Contudo, é insuficiente. E reinventar nossas instituições não é criar mais organismos. É, por outro lado, conectar as instituições de uma maneira melhor, de modo a garantir que a Organização Mundial do Comércio (OMC), o Fundo Monetário Internacional (FMI), o Banco Mundial e o vasto sistema das Nações Unidas operem como um todo mais coerente, e não como um mosaico de feudos.
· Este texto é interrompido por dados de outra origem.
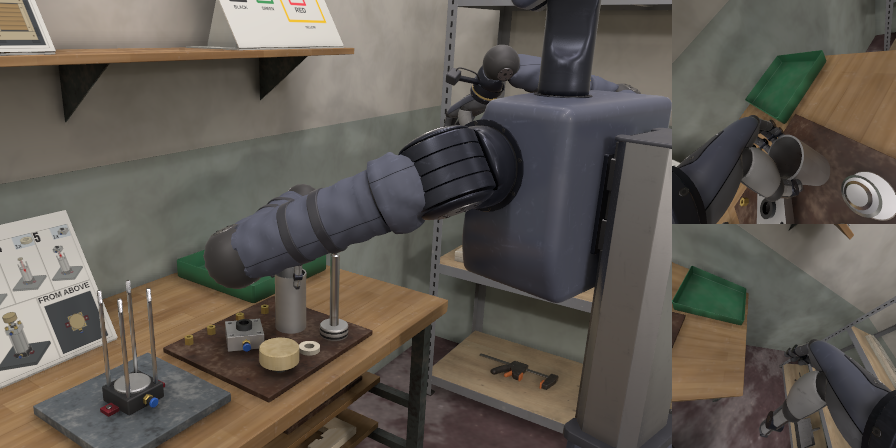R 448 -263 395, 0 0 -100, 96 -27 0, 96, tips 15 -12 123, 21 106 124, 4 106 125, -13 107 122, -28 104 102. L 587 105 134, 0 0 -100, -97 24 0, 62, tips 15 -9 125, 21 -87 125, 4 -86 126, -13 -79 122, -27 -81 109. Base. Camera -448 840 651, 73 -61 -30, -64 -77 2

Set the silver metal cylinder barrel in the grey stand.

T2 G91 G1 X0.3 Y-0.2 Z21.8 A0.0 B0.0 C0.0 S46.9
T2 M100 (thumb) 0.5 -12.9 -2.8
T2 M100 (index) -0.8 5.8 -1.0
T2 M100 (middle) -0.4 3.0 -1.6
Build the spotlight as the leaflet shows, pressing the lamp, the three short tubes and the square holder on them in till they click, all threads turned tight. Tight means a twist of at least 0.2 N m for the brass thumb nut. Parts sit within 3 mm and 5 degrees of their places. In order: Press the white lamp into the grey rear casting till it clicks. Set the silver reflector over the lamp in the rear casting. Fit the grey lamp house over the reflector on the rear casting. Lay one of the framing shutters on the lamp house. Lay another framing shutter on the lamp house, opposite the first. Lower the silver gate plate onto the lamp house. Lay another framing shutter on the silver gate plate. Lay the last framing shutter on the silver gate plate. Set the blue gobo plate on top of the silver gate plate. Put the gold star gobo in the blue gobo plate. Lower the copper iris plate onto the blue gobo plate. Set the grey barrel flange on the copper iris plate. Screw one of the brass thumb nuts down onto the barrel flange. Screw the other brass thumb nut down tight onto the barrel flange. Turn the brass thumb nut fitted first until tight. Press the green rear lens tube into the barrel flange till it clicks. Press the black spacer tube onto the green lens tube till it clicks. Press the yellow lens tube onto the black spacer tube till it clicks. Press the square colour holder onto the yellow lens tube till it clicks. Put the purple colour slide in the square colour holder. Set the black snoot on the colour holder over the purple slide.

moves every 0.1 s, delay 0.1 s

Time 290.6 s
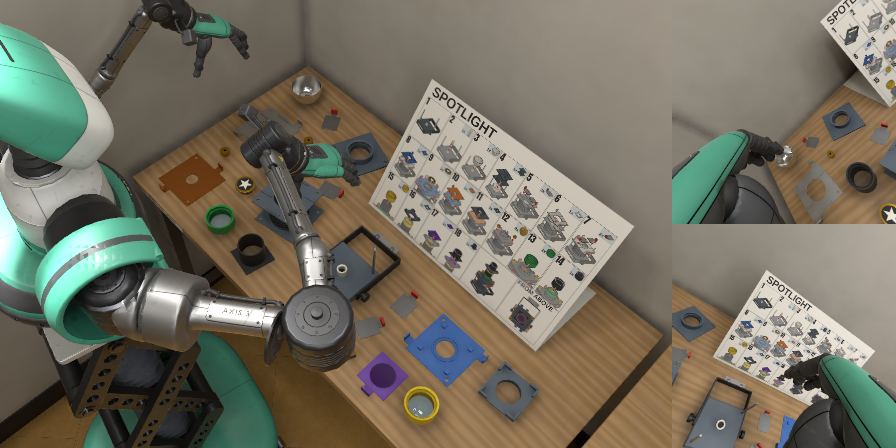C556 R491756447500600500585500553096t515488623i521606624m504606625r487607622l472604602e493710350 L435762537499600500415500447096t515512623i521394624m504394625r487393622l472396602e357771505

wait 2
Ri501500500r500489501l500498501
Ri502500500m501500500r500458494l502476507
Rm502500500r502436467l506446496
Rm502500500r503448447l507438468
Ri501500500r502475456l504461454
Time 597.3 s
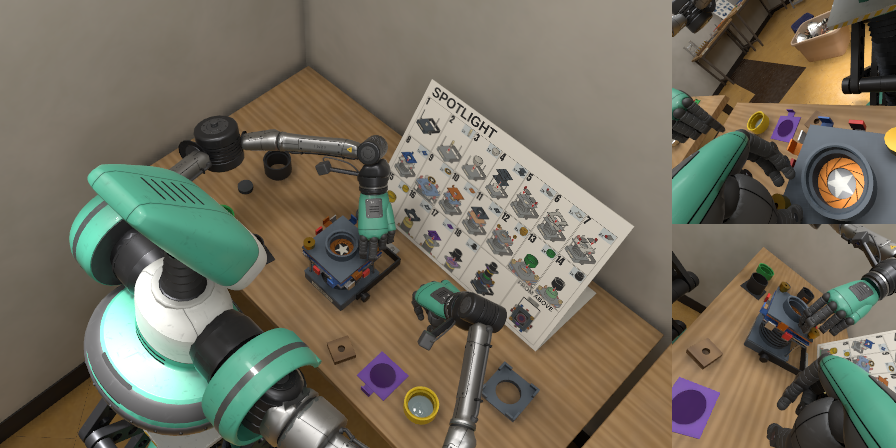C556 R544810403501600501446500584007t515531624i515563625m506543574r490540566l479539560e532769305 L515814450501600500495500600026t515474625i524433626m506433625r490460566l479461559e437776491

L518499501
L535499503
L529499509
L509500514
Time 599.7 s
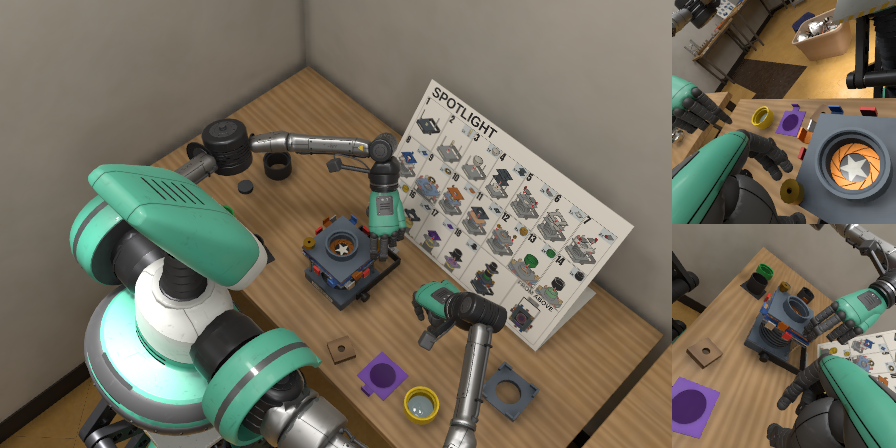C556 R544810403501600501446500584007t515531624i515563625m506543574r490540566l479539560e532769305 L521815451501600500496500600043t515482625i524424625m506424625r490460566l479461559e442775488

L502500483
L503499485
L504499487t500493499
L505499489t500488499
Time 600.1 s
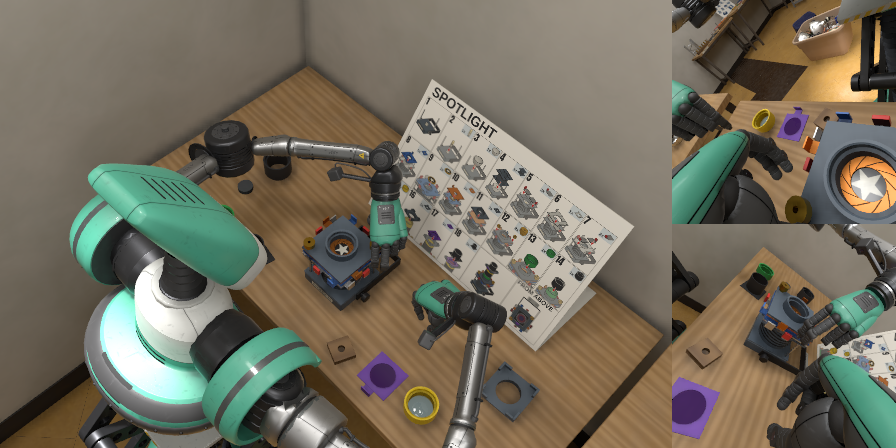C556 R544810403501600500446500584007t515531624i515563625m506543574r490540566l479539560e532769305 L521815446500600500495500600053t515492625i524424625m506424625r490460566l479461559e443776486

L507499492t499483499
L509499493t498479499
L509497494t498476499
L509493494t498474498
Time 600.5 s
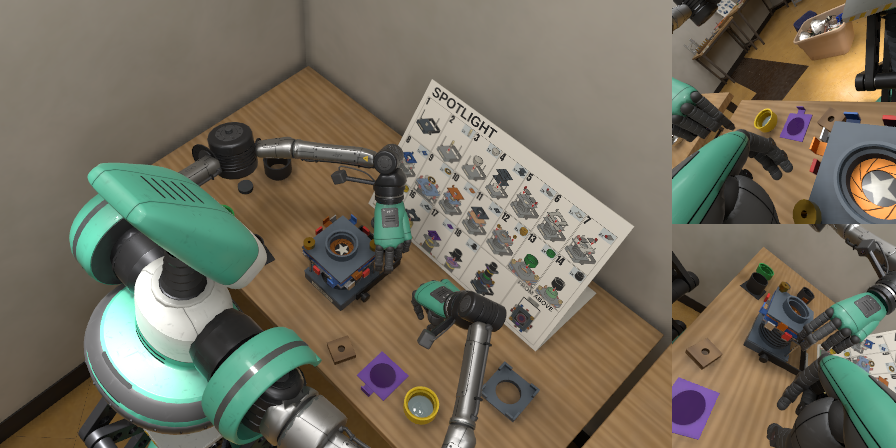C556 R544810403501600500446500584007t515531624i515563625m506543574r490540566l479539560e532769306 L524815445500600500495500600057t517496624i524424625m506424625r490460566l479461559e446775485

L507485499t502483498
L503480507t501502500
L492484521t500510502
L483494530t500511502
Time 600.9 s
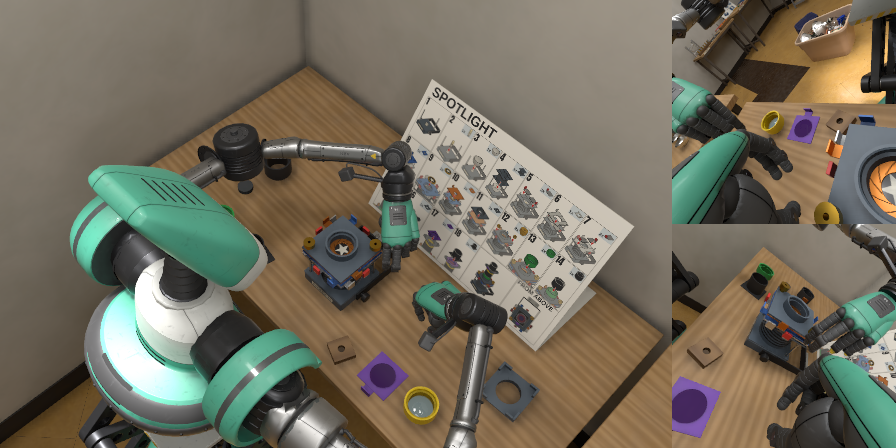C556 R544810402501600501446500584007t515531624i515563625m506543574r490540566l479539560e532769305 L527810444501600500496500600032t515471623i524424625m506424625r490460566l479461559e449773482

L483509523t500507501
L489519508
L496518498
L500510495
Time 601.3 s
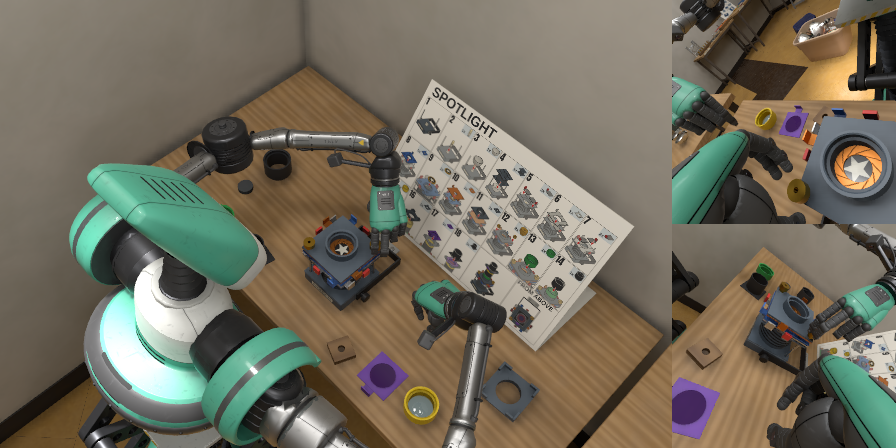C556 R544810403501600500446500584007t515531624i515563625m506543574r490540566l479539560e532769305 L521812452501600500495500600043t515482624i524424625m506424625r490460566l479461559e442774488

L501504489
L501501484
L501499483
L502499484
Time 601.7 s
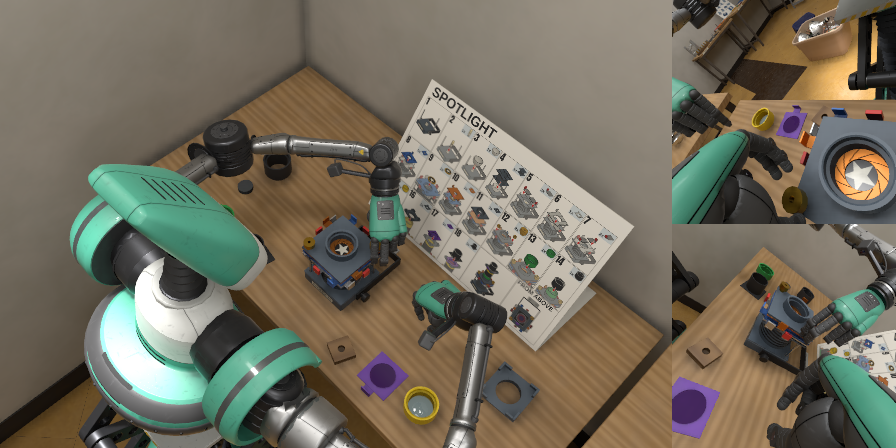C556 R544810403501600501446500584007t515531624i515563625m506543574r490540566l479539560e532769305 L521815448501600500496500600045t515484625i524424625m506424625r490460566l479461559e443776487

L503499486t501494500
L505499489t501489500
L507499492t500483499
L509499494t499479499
O verdadeiro desafio é o de mudar nossa forma de pensar e não só nossos sistemas, instituições ou políticas. Necessitamos que a imaginação se apodere da imensa promessa e do imenso desafio que constituem o mundo contemporâneo e tire proveito. O futuro depende de mais globalização, não de menos, assim como de mais cooperação, mais interação entre povos e culturas e inclusive de compartilhar em maior medida responsabilidades e interesses. O multilateralismo talvez seja complicado, frustrante e capaz de dar dois passos adiante e um passo atrás. Entretanto, a ficção de que existe uma alternativa ao multilateralismo é ingênua e perigosa. Ingênua porque ignora que estamos nos convertendo em mais, e não menos, dependentes uns dos outros. Perigosa porque faz correr o risco de afundarmos novamente em nosso passado de divisões, com todos seus conflitos e tragédias. É uma fácil tentação para os políticos se mobilizarem em busca do que está próximo e utilizar o sentido de pertinência e de identidade contra “os outros”, “os estrangeiros”. No entanto, é muito perigoso. Envolverde/IPS
* Pascal Lamy é diretor-geral da Organização Mundial do Comércio (OMC).